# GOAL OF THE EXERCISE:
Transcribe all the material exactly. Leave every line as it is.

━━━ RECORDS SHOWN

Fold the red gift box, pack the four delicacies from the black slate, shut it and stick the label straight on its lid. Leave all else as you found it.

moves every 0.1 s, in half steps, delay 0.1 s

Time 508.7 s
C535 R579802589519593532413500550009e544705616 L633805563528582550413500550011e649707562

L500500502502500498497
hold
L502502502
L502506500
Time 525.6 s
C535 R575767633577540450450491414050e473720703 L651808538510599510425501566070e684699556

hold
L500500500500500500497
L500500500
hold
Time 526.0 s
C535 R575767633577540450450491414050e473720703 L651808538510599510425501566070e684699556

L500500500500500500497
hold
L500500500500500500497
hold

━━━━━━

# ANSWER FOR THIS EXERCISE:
Fold the red gift box, pack the four delicacies from the black slate, shut it and stick the label straight on its lid. Leave all else as you found it.

moves every 0.1 s, in half steps, delay 0.1 s

Time 508.7 s
C535 R579802589519593532413500550009e544705616 L633805563528582550413500550011e649707562

L500500502502500498497
hold
L502502502
L502506500
Time 525.6 s
C535 R575767633577540450450491414050e473720703 L651808538510599510425501566070e684699556

hold
L500500500500500500497
L500500500
hold
Time 526.0 s
C535 R575767633577540450450491414050e473720703 L651808538510599510425501566070e684699556

L500500500500500500497
hold
L500500500500500500497
hold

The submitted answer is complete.